The S&P 500 gained 3.8% to set another all-time high, the Dow added 4%, the NASDAQ increased 3.6%, and the Russell 2000 tacked on 2.4%.  In the Treasury market, the front of the end continued to sell-off as traders expect the Fed to announce their plans to accelerate the pace of the taper.  The Federal Open Market Committee (FOMC) will provide its most recent views on the economy and its policy this coming Wednesday.  The 2-year yield increased eight basis points to close at 0.66%.  The 10-year bond yield rose 15 basis points to 1.49%, essentially giving back all the gains made in the prior week.  Oil prices increased 8.5% or $5.65 to close at $71.70 a barrel.  EIA crude oil inventories showed a slight draw for the week.  Gold prices were essentially unchanged for the week closing at $1784.8 an Oz.

Inflation data dominated last week’s economic data.  CPI increased 0.8% over the previous month, higher than the consensus estimate of 0.6%.  On a year-over-year basis, consumer prices rose 6.8%.  Core CPI, which excludes food and energy, came in at 0.5%, in line with expectations.  The Core number increased 4.9% over the prior year.  Initial claims fell to 184k versus the estimate of 223k.  Continuing claims regressed a bit coming in at 1.992 million.  Preliminary University of Michigan’s Consumer Sentiment rebounded to 70.4 from November’s final reading of 67.4.  Next week, we will get a read on: Producer Prices, Retail Sales, and various housing data.

Investment advisory services offered through Foundations Investment Advisors, LLC (“FIA”), an SEC registered investment adviser.
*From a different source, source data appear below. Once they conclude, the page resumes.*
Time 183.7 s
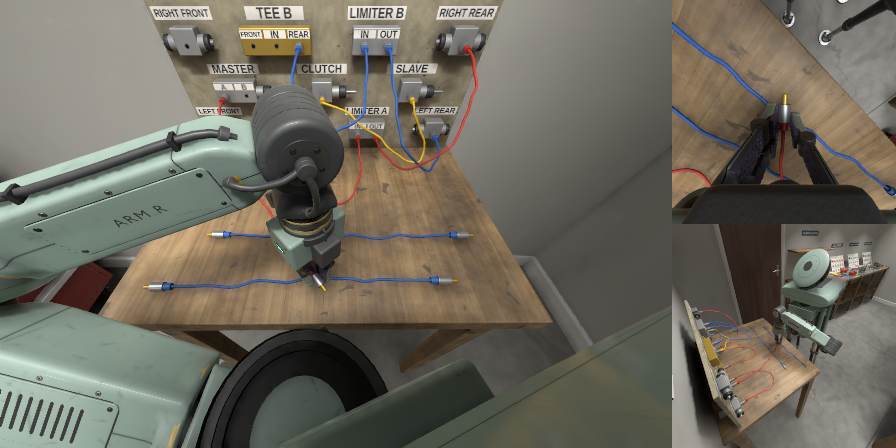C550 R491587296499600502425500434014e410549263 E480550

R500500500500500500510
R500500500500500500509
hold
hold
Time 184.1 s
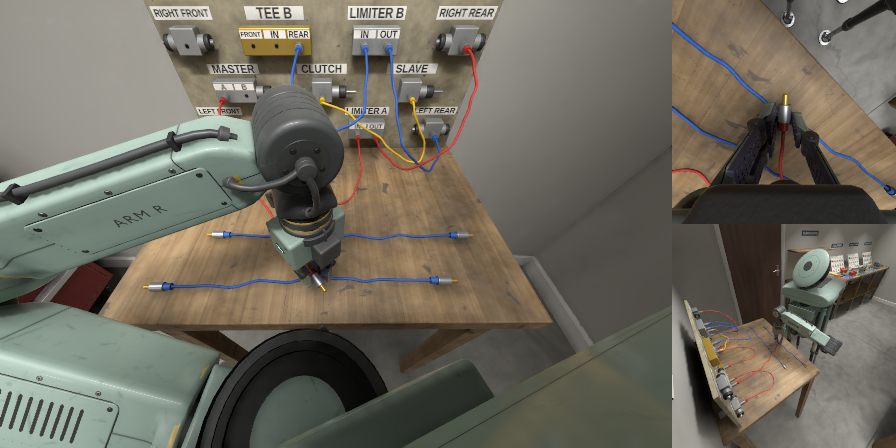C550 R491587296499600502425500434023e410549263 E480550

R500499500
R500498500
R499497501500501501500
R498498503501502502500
FIA’s Darren Leavitt authors this commentary which may include information and statistical data obtained from and/or prepared by third party sources that FIA deems reliable but in no way does FIA guarantee the accuracy or completeness.  All such third party information and statistical data contained herein is subject to change without notice.  Nothing herein constitutes legal, tax or investment advice or any recommendation that any security, portfolio of securities, or investment strategy is suitable for any specific person.  Personal investment advice can only be rendered after the engagement of FIA for services, execution of required documentation, including receipt of required disclosures.  All investments involvement risk and past performance is no guarantee of future results. For registration information on FIA, please go to https://adviserinfo.sec.gov/ and search by our firm name or by our CRD #175083. Advisory services are only offered to clients or prospective clients where FIA and its representatives are properly licensed or exempted.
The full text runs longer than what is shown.